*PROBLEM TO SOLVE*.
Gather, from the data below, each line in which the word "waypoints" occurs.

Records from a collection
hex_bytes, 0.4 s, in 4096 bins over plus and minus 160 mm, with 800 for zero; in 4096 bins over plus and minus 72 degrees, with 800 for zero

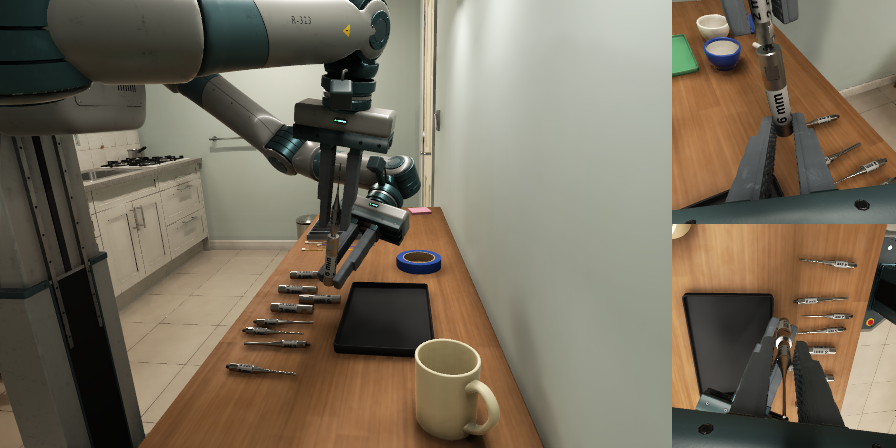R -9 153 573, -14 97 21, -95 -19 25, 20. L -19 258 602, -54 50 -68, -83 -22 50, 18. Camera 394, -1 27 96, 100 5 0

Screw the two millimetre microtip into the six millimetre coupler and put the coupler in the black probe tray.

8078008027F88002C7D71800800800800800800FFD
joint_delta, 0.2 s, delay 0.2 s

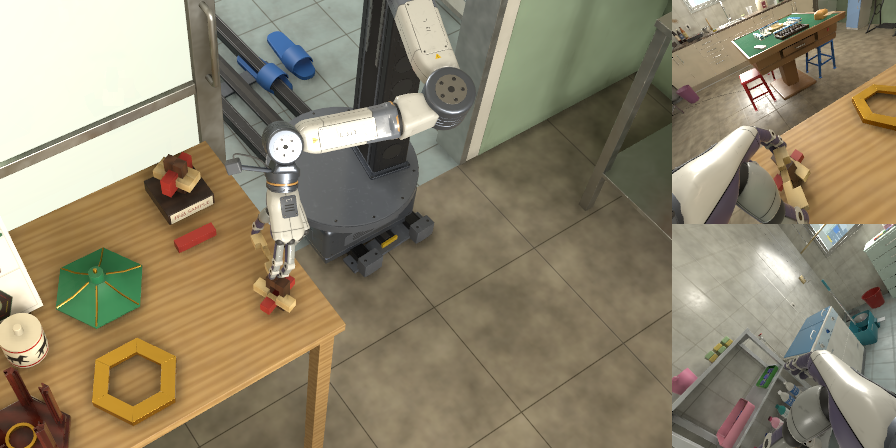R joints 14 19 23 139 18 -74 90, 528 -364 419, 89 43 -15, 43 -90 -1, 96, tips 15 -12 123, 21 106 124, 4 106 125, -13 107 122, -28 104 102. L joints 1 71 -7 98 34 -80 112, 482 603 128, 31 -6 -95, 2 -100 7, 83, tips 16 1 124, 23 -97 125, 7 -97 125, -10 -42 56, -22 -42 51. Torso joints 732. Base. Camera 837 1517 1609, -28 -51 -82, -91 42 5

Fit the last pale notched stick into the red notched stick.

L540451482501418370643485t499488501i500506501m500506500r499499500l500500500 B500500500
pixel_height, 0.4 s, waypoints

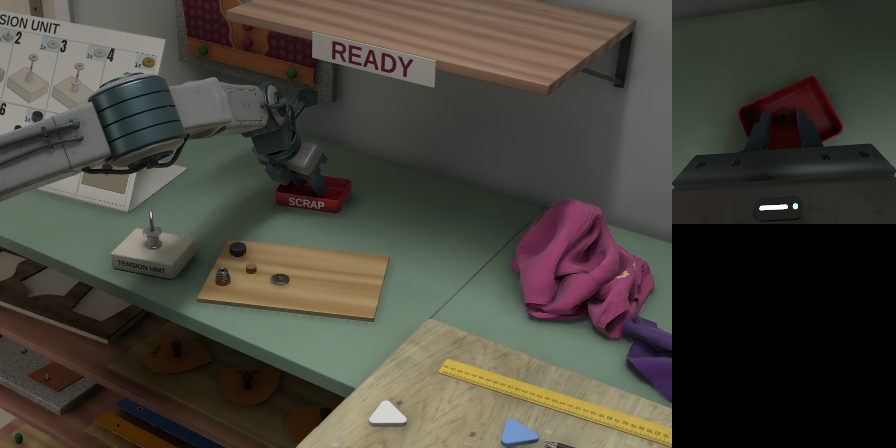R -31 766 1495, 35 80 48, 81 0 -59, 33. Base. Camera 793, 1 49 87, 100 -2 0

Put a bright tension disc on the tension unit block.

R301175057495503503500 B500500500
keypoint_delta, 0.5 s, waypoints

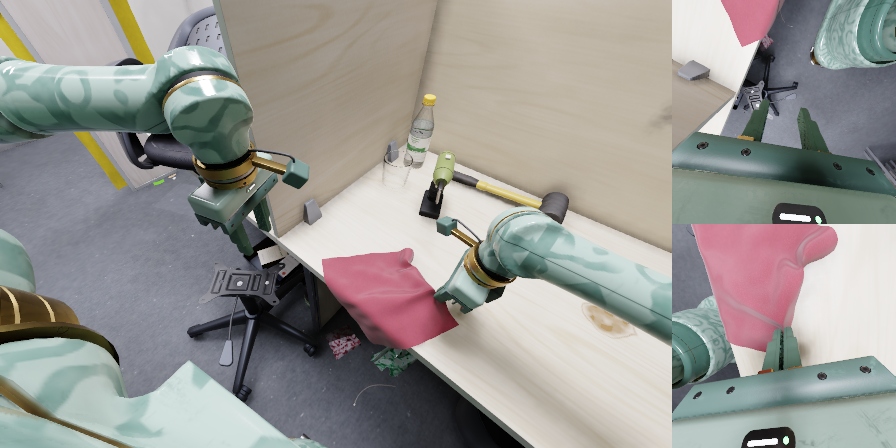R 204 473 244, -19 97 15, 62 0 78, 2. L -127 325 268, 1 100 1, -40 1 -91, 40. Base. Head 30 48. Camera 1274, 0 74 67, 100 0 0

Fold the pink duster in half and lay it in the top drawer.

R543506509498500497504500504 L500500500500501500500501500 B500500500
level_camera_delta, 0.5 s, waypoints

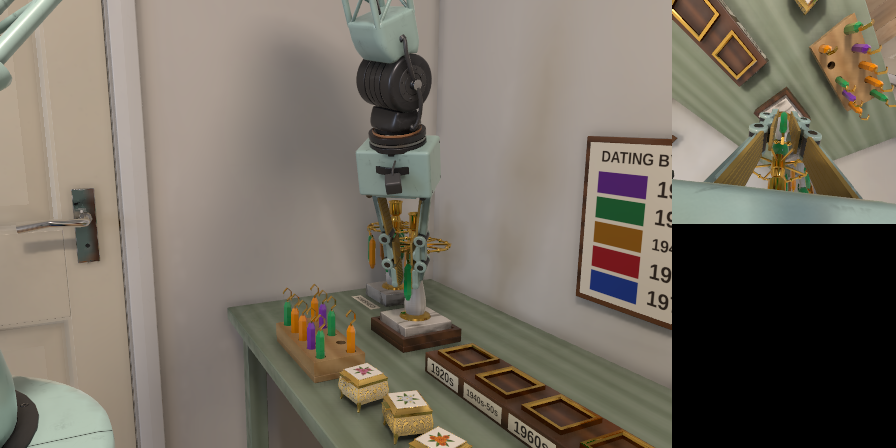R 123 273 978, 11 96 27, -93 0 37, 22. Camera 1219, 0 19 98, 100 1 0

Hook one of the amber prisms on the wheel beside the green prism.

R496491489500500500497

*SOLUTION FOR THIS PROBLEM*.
pixel_height, 0.4 s, waypoints
keypoint_delta, 0.5 s, waypoints
level_camera_delta, 0.5 s, waypoints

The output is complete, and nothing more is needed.